TEMPO.CO, Jakarta - Presidium Koalisi Aksi Menyelamatkan Indonesia (KAMI) Jenderal TNI (Purn) Gatot Nurmantyo dan Din Syamsuddin ditolak polisi saat hendak menengok sejumlah rekannya yang ditahan di Bareskrim Polri.
Keduanya tiba sejak sekitar pukul 12.00 WIB. Namun, setelah satu jam berlalu, keduanya menyatakan permohonan izin mereka ditolak.
"Ya gini, kami kan bertamu meminta izin untuk menengok. Kami menunggu sampai ada jawaban. Ya terima kasih, engga ada masalah," ujar Gatot pada Kamis, 15 Oktober 2020.

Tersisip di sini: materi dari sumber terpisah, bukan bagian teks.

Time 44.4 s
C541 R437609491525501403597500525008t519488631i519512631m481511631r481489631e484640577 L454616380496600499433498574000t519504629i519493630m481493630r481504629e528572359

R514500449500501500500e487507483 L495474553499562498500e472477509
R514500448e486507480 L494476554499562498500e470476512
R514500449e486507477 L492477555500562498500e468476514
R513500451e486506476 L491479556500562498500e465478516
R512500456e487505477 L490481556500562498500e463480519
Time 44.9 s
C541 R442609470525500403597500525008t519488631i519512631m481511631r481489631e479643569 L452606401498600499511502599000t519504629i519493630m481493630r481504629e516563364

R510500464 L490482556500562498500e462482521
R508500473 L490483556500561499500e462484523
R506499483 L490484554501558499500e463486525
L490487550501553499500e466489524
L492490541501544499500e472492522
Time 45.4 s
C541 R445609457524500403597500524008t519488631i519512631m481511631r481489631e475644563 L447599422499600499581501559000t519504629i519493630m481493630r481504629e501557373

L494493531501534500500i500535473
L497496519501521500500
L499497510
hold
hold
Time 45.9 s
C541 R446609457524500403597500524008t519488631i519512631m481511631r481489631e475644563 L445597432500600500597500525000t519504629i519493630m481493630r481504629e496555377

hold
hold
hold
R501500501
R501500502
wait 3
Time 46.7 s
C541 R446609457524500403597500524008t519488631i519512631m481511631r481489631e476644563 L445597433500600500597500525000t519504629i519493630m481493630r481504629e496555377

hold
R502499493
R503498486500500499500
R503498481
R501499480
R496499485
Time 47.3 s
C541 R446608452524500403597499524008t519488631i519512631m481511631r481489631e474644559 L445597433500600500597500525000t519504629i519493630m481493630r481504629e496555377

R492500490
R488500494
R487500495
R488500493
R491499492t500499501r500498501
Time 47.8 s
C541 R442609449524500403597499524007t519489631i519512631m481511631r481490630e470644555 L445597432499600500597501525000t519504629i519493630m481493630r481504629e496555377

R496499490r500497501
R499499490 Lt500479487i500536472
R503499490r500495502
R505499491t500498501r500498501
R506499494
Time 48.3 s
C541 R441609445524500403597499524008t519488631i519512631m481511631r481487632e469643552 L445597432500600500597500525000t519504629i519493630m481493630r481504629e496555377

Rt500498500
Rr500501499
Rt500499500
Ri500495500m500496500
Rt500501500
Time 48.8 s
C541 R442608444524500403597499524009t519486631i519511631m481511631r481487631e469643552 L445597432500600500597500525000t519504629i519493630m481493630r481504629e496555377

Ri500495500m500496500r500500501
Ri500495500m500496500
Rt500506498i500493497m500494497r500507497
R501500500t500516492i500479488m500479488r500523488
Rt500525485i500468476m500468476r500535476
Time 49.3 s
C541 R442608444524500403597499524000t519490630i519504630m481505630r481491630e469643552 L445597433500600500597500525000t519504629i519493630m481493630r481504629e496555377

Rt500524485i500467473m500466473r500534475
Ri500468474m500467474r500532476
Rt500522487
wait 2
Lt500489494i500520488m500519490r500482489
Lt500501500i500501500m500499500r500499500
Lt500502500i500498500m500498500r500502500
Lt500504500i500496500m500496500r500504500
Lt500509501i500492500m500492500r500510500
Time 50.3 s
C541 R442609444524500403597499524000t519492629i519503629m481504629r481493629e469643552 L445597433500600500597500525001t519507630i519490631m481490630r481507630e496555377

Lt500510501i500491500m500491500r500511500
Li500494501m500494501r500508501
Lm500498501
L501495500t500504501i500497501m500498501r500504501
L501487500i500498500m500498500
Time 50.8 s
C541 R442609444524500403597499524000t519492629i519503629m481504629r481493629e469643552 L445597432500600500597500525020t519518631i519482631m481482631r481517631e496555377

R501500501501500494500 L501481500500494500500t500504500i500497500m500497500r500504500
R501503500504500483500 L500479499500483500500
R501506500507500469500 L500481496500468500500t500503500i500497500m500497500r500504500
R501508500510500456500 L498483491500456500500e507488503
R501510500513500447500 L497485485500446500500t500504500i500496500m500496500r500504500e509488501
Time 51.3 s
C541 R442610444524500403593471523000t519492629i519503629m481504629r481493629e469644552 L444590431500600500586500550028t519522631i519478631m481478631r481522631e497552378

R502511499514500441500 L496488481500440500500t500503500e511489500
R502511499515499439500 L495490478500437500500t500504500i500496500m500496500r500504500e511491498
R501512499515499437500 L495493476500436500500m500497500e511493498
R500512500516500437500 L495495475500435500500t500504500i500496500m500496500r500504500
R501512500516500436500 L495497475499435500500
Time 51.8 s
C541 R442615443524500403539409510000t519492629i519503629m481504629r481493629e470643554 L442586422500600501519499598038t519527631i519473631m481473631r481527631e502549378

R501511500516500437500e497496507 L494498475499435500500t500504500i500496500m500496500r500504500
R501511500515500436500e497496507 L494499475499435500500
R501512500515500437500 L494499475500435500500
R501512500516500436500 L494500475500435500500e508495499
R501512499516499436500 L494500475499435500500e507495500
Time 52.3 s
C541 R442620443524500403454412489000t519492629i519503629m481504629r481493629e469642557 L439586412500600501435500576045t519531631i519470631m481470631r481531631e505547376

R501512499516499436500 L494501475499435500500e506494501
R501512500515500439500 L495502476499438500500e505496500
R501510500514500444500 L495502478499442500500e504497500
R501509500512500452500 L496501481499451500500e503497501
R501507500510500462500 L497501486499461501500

Namun, Gatot tak mengetahui alasan polisi melarangnya menjenguk para petinggi KAMI. "Engga tahu, ya pokoknya engga dapat izin, ya enggak masalah," kata dia.
Sebelumnya, kepolisian menahan delapan orang dari KAMI di tempat dan waktu yang berbeda. Kepolisian beralasan penangkapan dilakukan lantaran melanggar Pasal 45 ayat 2 Undang-Undang RI Nomor 11 Tahun 2008 tentang Informasi dan Transaksi Elektronik (ITE) dan atau Pasal 160 KUHP tentang Penghasutan.
Dalam kasus ini, pihak KAMI dituding merencanakan untuk menghasut dan menyebarkan ujaran kebencian berdasar SARA melalui percakapan grup di WhatsApp. Hasutan tersebut kemudian diduga menjadi pemicu terjadinya aksi anarkis saat unjuk rasa UU Cipta Kerja berlangsung.
"Patut diduga mereka-mereka itu memberikan informasi yang menyesatkan. Kalau rekan-rekan membaca WhatsApp-nya ngeri. Pantas kalau di lapangan terjadi anarki," ucap Kepala Biro Penerangan Masyarakat Divisi Humas Mabes Polri Brigadir Jenderal Awi Setiyono.
Awi pun menyebut bahwa dari percakapan tersebut, tergambar jelas rencana yang ingin membawa aksi unjuk rasa UU Cipta Kerja berakhir ricuh.
"Mereka memang direncanakan sedemikian rupa untuk membawa ini membawa itu, melakukan pengerusakan itu ada jelas semua terpapar jelas," kata Awi.